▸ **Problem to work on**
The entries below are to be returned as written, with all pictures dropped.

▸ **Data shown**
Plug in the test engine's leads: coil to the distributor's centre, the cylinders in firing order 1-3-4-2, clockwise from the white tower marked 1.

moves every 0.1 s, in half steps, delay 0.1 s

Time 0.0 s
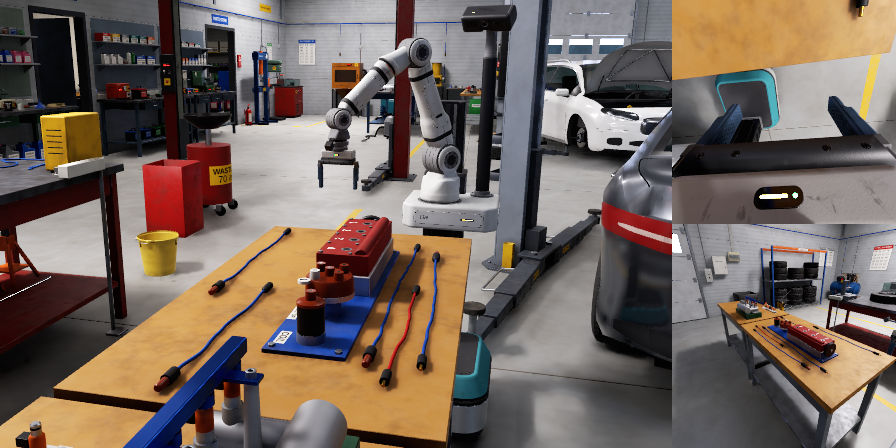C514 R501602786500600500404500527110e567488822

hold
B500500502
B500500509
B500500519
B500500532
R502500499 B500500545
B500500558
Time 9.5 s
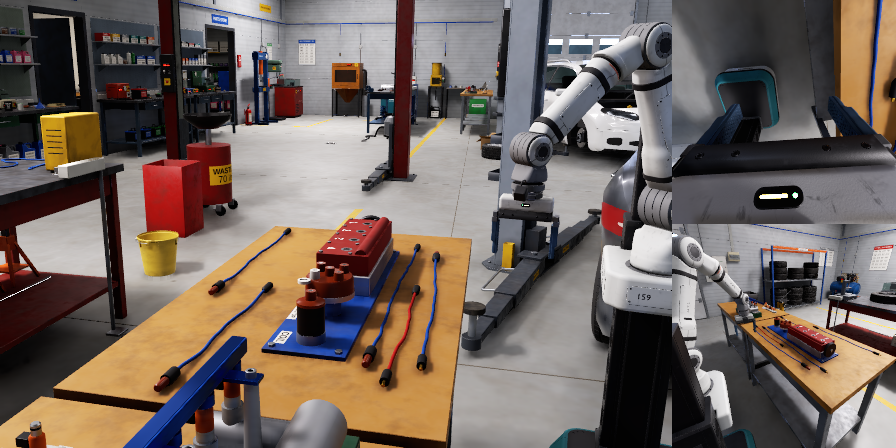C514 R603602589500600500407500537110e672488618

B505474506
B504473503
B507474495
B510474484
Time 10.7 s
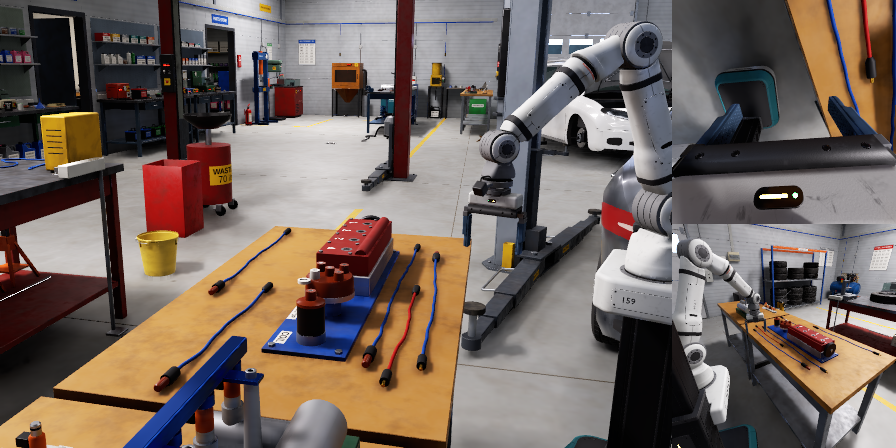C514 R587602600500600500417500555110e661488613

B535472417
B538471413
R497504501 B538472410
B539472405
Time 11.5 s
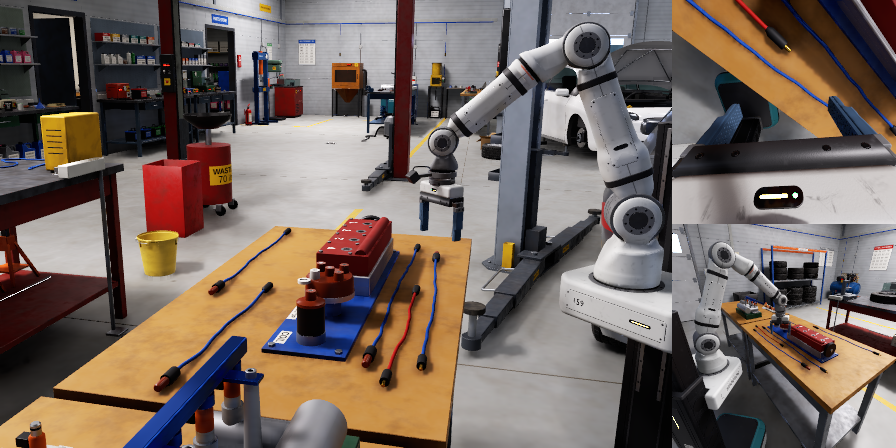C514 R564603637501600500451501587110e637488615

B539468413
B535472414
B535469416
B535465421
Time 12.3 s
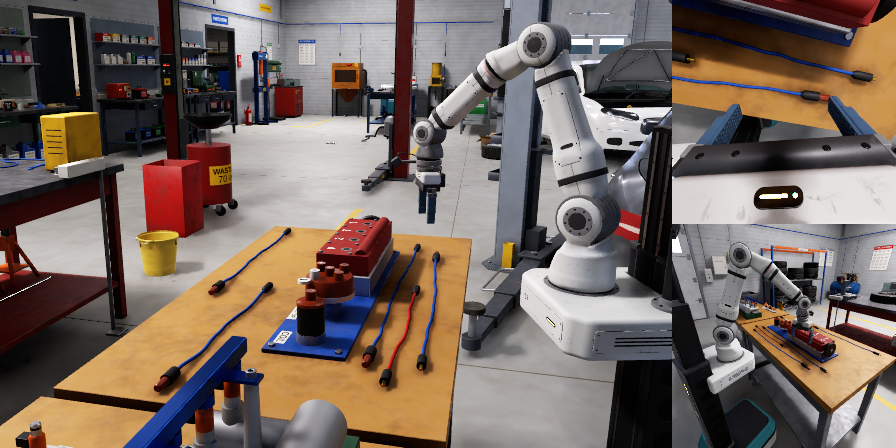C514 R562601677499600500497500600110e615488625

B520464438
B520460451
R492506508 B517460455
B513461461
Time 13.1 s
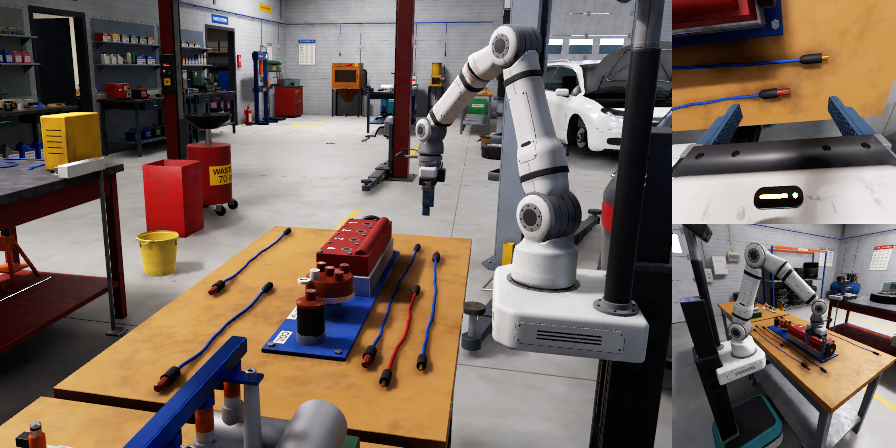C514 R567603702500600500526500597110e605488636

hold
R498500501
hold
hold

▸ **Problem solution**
Plug in the test engine's leads: coil to the distributor's centre, the cylinders in firing order 1-3-4-2, clockwise from the white tower marked 1.

moves every 0.1 s, in half steps, delay 0.1 s

Time 0.0 s
C514 R501602786500600500404500527110e567488822

hold
B500500502
B500500509
B500500519
B500500532
R502500499 B500500545
B500500558
Time 9.5 s
C514 R603602589500600500407500537110e672488618

B505474506
B504473503
B507474495
B510474484
Time 10.7 s
C514 R587602600500600500417500555110e661488613

B535472417
B538471413
R497504501 B538472410
B539472405
Time 11.5 s
C514 R564603637501600500451501587110e637488615

B539468413
B535472414
B535469416
B535465421
Time 12.3 s
C514 R562601677499600500497500600110e615488625

B520464438
B520460451
R492506508 B517460455
B513461461
Time 13.1 s
C514 R567603702500600500526500597110e605488636

hold
R498500501
hold
hold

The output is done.